Литмир - Электронная Библиотека

Богдан не ответил. И никак не отреагировал на неуклюжую попытку ускользнуть от его рук. Он казался неестественно спокойным, и хотя выглядел как обычно, Костя чувствовал, что в нём что-то изменилось. В глазах брата появился непривычный для него насмешливый огонёк.

— Ты хочешь пить, — не спрашивая, а скорее утверждая, сказал он.

— Да, — Костя кивнул. Жажда мучила всё сильнее.
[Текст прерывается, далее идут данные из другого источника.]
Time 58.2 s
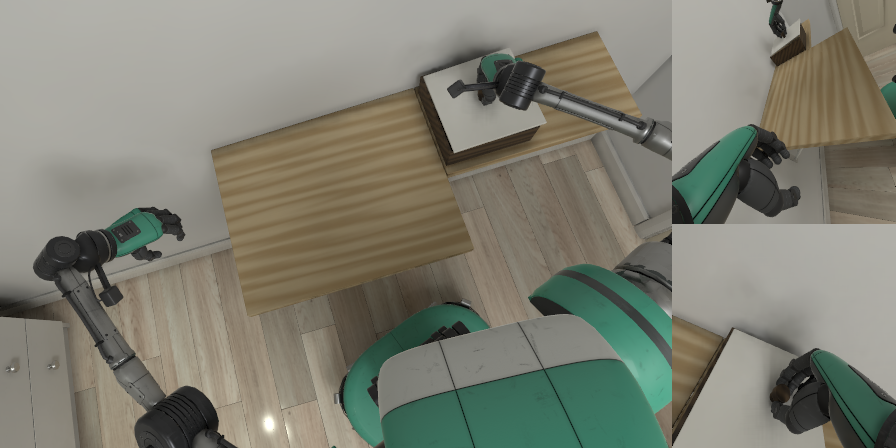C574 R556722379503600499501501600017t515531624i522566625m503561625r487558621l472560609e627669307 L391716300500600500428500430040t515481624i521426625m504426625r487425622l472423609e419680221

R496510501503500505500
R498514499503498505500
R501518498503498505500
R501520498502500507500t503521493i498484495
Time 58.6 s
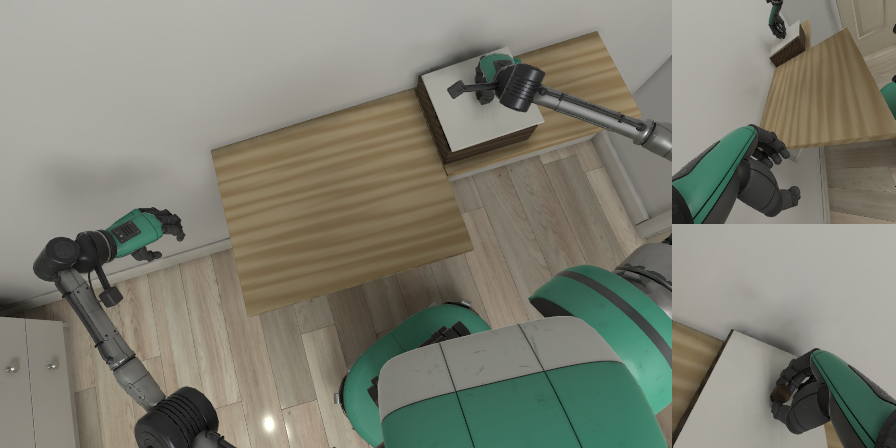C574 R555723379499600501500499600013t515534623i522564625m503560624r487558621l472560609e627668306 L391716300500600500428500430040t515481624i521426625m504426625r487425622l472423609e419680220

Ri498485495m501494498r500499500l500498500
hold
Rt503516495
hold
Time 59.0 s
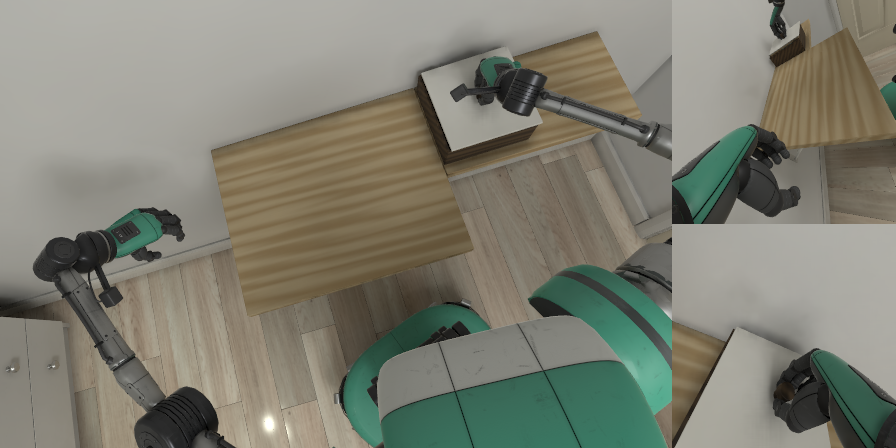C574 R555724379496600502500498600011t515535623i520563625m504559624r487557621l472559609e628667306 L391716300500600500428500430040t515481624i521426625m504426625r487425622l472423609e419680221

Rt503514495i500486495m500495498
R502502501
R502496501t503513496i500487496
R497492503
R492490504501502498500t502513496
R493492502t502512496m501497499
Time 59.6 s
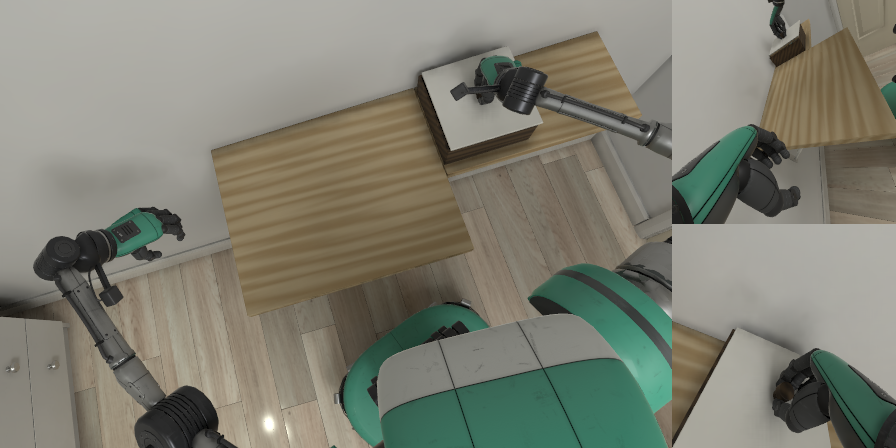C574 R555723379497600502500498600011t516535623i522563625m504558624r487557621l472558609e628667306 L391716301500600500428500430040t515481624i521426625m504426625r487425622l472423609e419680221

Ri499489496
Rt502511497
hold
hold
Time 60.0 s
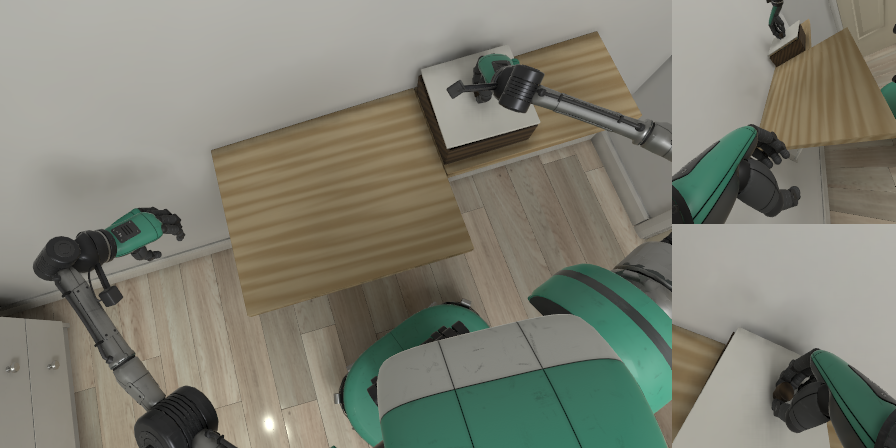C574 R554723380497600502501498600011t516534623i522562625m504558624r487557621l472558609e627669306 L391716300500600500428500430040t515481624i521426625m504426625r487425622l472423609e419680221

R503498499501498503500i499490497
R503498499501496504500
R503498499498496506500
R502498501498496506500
Он словно не пил несколько дней подряд. — Я что, всю ночь тут провалялся?

— Почти.

Богдан повернулся, отыскивая взглядом что-то за своей спиной. На столике у окна стоял графин с водой и пара стаканов. Наполнив один до половины, он опять наклонился к Косте и, просунув руку ему за спину, осторожно приподнял.

— Только не дёргайся, ладно? — всё тем же мягким, почти вкрадчивым тоном попросил он, поднося стакан к губам брата.

Костя не рискнул вырываться и доказывать, что он в состоянии сделать несколько простых движений самостоятельно. Не потому, что боялся оказаться облитым водой, дело было в другом. Руки брата внезапно показались ему тяжёлыми оковами, способными в любую минуту сжаться сильнее и крепче, причиняя боль.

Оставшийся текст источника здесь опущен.